A globe-trotting jewel thief suspected of looting luxury stores in Beverly Hills, Miami and South Korea is now behind bars following robberies at Cartier and Tiffany in New York City.
Yaorong Wang, 49, was arrested in Manhattan last week on suspicion of stealing diamond rings worth nearly $300,000 from a world-famous jewelry store, prosecutors said.
His persistent criminal activity includes stealing an $18,000 watch from a London jewelry store in Manhasset, Long Island, last month, according to a criminal complaint.
Authorities are also focusing on Wang, who has received warnings from Interpol for similar robberies at Tiffany & Co. in South Korea, a Hermès store in New Jersey, and Cartier stores in Beverly Hills, California and Miami, Florida. There is. This was announced by enforcement officials and the Manhattan District Attorney’s Office.
The NYPD’s Major Crimes Unit tracked Wang to an apartment on 40th Street in Queens on Friday, where he was arrested and charged with two counts of grand larceny in the Manhattan theft, police officials said.
Police sources said Wang’s arrest appears to have ended years of criminal activity that took him halfway around the world and left his pockets heavy with stolen rings and watches.
Sources say his wild odyssey began in September 2018, when he went to Tiffany & Co. in the South Korean capital of Seoul and brought home a $330,000 diamond ring.
Officials said he took a few years off before coming to the United States last December and immediately began moving from store to store across the country.
Officials say he wandered into a Cartier store in Beverly Hills in January and left with a $48,000 diamond ring and a watch valued at $10,000, conveniently forgetting to pay for it. That’s what it means.
He then traveled to the Big Apple, where he allegedly robbed a Tiffany store on 5th Avenue in Rockefeller Center on March 4th and a Cartier store at 20 Hudson Yards on March 12th, according to the complaint.

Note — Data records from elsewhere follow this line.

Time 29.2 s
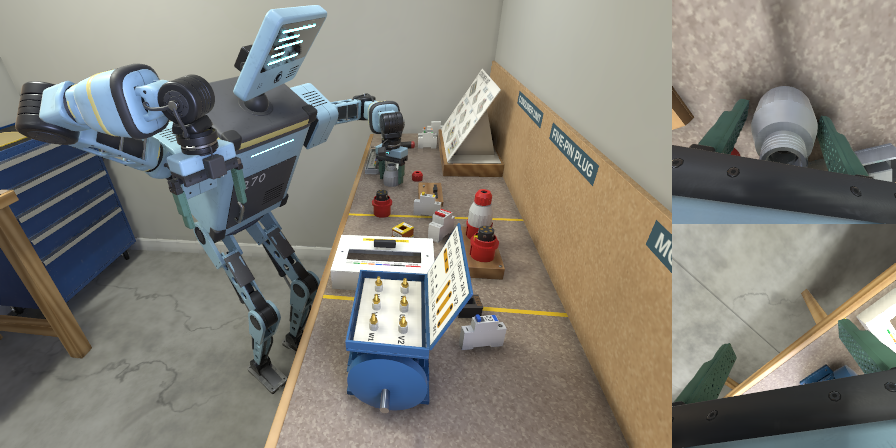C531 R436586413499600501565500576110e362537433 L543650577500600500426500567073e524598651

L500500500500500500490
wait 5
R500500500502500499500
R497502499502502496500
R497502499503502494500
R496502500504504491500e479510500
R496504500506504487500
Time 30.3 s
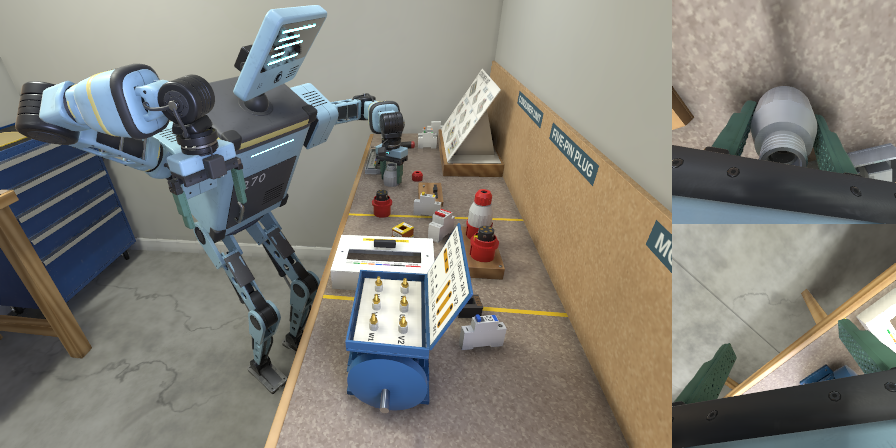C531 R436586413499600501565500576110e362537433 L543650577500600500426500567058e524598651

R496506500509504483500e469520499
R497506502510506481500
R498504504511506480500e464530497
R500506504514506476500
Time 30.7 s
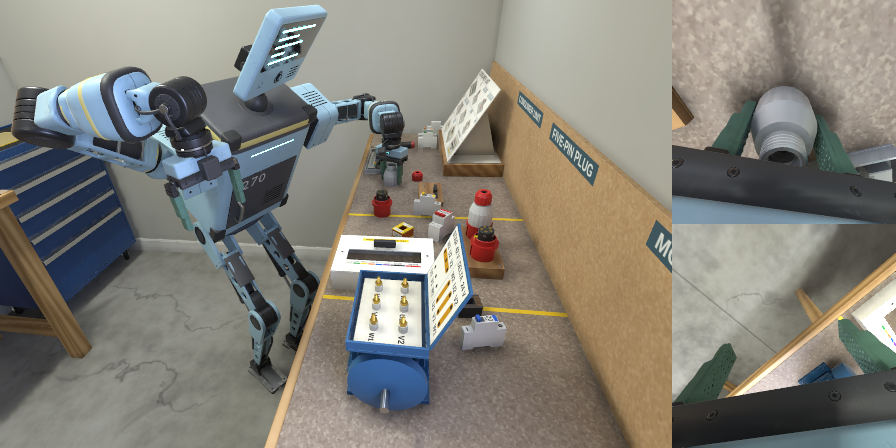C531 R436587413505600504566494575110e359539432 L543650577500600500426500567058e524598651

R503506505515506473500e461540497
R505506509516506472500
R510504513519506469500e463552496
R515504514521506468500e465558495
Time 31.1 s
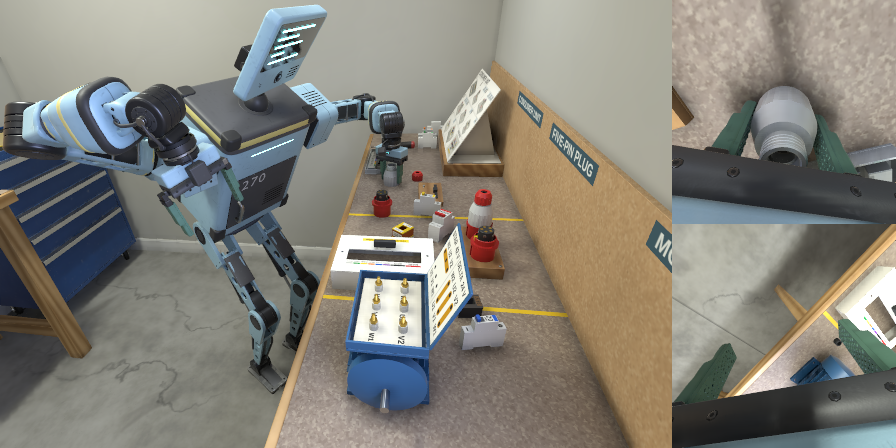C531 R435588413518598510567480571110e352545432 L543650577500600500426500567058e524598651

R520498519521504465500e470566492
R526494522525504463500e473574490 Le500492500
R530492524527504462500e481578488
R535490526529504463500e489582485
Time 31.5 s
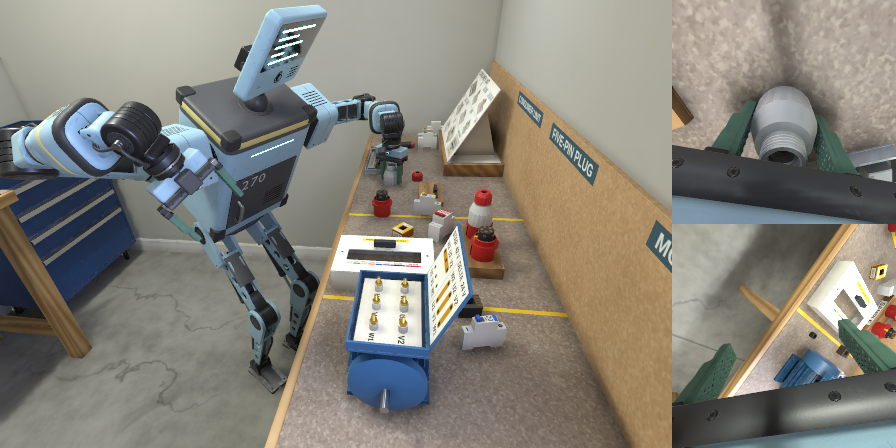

According to court documents, Wang entered the Tiffany store around 3 p.m. that afternoon and asked the woman behind the counter about some jewelry.
In the end, he settled on a diamond ring, which was worth a whopping $255,000.
According to the complaint, Wang held the ring, looked at it, returned it and left the store.
However, the ring he returned was not the same one the employee had given him, even though she thought it was.
About a week later, the store was conducting a routine inventory and employees discovered that the supposedly authentic rings were actually fake cubic zirconia stones set in 18K white gold, according to the complaint. That’s what it means.
It was significantly different from the expensive original, which was set with natural diamonds in platinum, stamped, engraved and given a unique code, according to the complaint.
Investigators viewed surveillance footage from that day in which the defendant allegedly examined the ring, then used some trickery to slip it into his palm and unload a cheap fake.
A store employee took a photo of the ring on March 5, but there were no markings or markings on it, according to the complaint.
On March 12, he allegedly performed a similar trick on an employee at the Cartier store in Hudson Yards.
According to investigators, Wang came to the store around 1:30 p.m. that day and asked to see two engagement rings and two watches.
The employee handed the man a diamond ring and then became distracted, according to the complaint.
At that point, Wang allegedly returned one of the rings and slipped the other, worth about $25,000, into his pocket before walking away.
The robbery, caught on camera, was the second big score in just eight days.
He then traveled to Miami and allegedly lifted a $16,000 watch from a Cartier store on March 24, officials said.
He then returned to the Capital Region and stole a flashy watch from Manhasset on April 19th, and two watches (worth a total of $17,000) from the Hermes store in the American Dream Mall in East Rutherford on April 26th. sources said he stole it.
In the Long Island case, investigators allege Wang slipped the Chopard watch into his left jacket pocket as he was looking at watches at London Jewelers on Northern Boulevard, according to the complaint. .
He then walked past the register and out the door, according to the complaint.
Officials said Wang was in possession of three watches stolen from Manhasset and New Jersey when he was arrested, as well as a fake stone that he used to replace the genuine watches.
He pleaded not guilty at his arraignment Saturday in Manhattan Criminal Court, but a judge released him on supervised release, according to the complaint and law enforcement officials.
But authorities then transported him to Nassau County, where he was held on $500,000 cash bail and an outstanding warrant out of East Rutherford, New Jersey, for watch theft.
Wang pleaded not guilty Sunday morning to a charge of third-degree grand larceny in Nassau District Court, according to online court records. His next appearance is scheduled for Tuesday morning.
He is scheduled to return to Manhattan Criminal Court on May 14, according to court records.
Neither Miami nor East Rutherford police responded to requests for comment Monday.